The **logical** operators `&&` and `||` are NOT overloaded. This is because there is no method to simulate the short-circuiting behavior. Instead, the operators `!` (not), `&` (and), `|` (or), and `^` (xor) are overloaded to behave as logical operators.

```cpp
// Generate doubles
kf::vec<double, 5> a = {4.0, -100.0, 0.0, 0.5, -3.0};

// Generate zeros and ones
kf::vec<double, 5> zeros = kf::zeros_like(a);
kf::vec<double, 5> ones = kf::ones_like(a);

// Generates [false, false, true, true, false]
kf::vec<bool, 5> result = (a >= zeros) & (a <= ones);

// Using `&&` instead of `&` results in a compilation error!
// kf::vec<bool, 5> fail = (a >= zeros) && (a <= ones);
```

If the two inputs of a binary operator do not match (either element type and/or vector length), Kernel Float will automatically perform **type promotion** (described on the page [Type Promotion](promotion)).
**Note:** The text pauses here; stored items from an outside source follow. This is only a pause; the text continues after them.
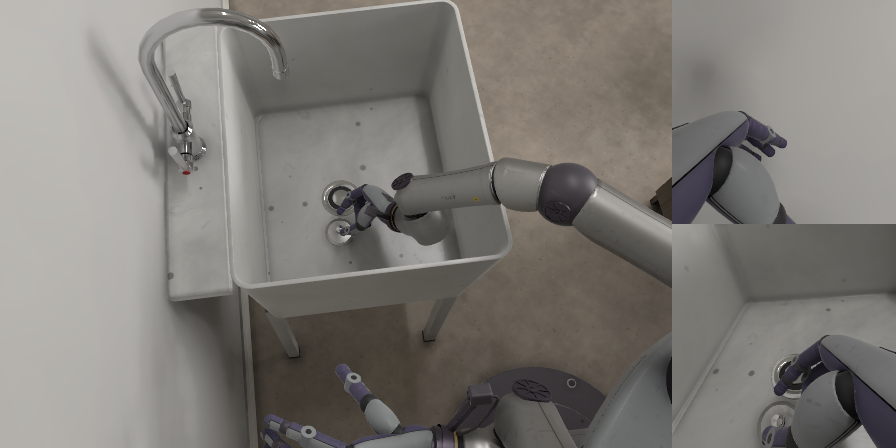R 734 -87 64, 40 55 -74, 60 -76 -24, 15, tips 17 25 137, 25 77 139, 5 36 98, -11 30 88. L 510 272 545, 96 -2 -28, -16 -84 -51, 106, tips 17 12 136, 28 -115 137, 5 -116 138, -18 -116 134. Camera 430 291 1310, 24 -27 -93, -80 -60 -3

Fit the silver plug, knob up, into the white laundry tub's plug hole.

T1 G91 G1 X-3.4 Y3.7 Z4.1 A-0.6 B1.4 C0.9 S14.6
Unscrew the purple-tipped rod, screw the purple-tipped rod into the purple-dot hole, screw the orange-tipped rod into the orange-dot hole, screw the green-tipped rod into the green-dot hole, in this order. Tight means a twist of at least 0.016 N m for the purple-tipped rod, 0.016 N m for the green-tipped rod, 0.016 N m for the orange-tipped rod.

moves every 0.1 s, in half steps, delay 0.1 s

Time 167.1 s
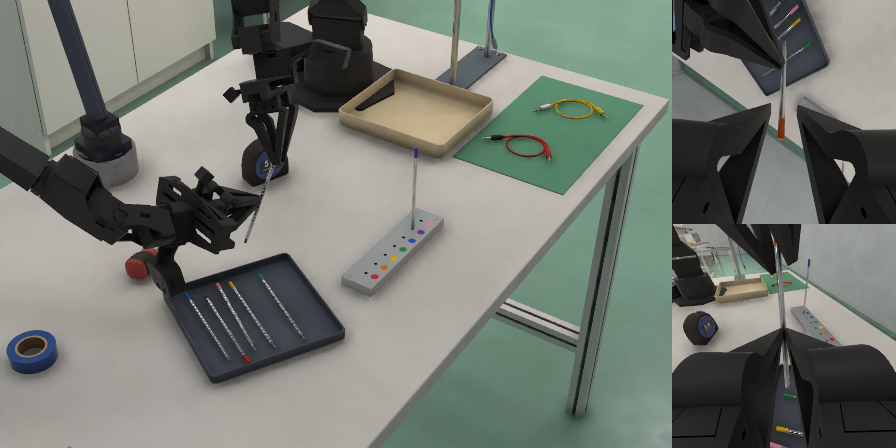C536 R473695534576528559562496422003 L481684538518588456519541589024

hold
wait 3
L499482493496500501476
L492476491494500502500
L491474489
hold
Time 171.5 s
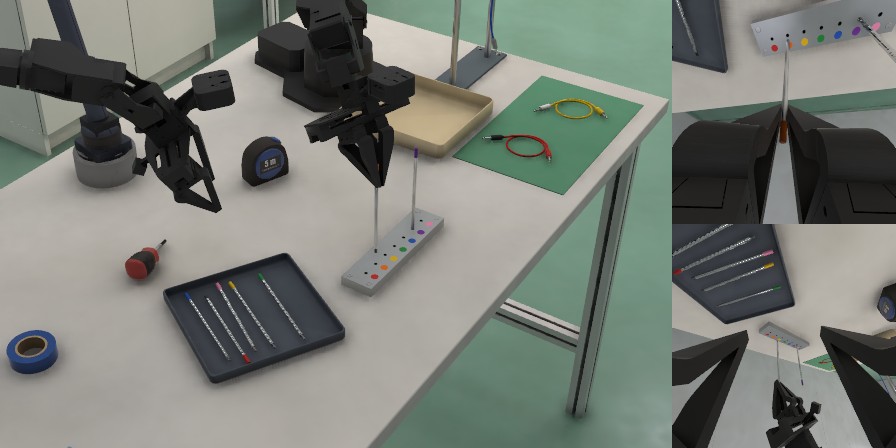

This allows our example to be simplified to just:

```cpp
// Generate doubles
kf::vec<double, 5> a = {4.0, -100.0, 0.0, 0.5, -3.0};

// Generates [false, false, true, true, false]
kf::vec<bool, 5> result = (a >= 0.0) & (a <= 1.0);
```

## Mathematical functions

Many mathematical functions (like `log`, `sin`, `cos`) are also available; see the [API reference](../api) for the full list of functions. These always work element-wise:

```cpp
// Input vector
kf::vec<float, 4> x = {0.0f, 1.0f, 2.0f, 3.0f};

// Gives [0.0, 0.84147098, 0.9092974, 0.14112001]
kf::vec<float, 4> a = kf::sin(x);

// Gives [1.0, 0.54030231, -0.41614684, -0.9899925]
kf::vec<float, 4> b = kf::cos(x);

// Gives [0.0, 1.0, 1.4142135, 1.7320508]
kf::vec<float, 4> c = kf::sqrt(x);

// Gives [1.0, 2.7182818, 7.3890561, 20.085537]
kf::vec<float, 4> d = kf::exp(x);

// Gives [0, 0, 0, 0]
kf::vec<bool, 4> e = kf::isnan(x);
```

In some cases, certain operations might not be natively supported by the platform for some floating-point types. In these cases, Kernel Float falls back to performing the operations in 32-bit precision.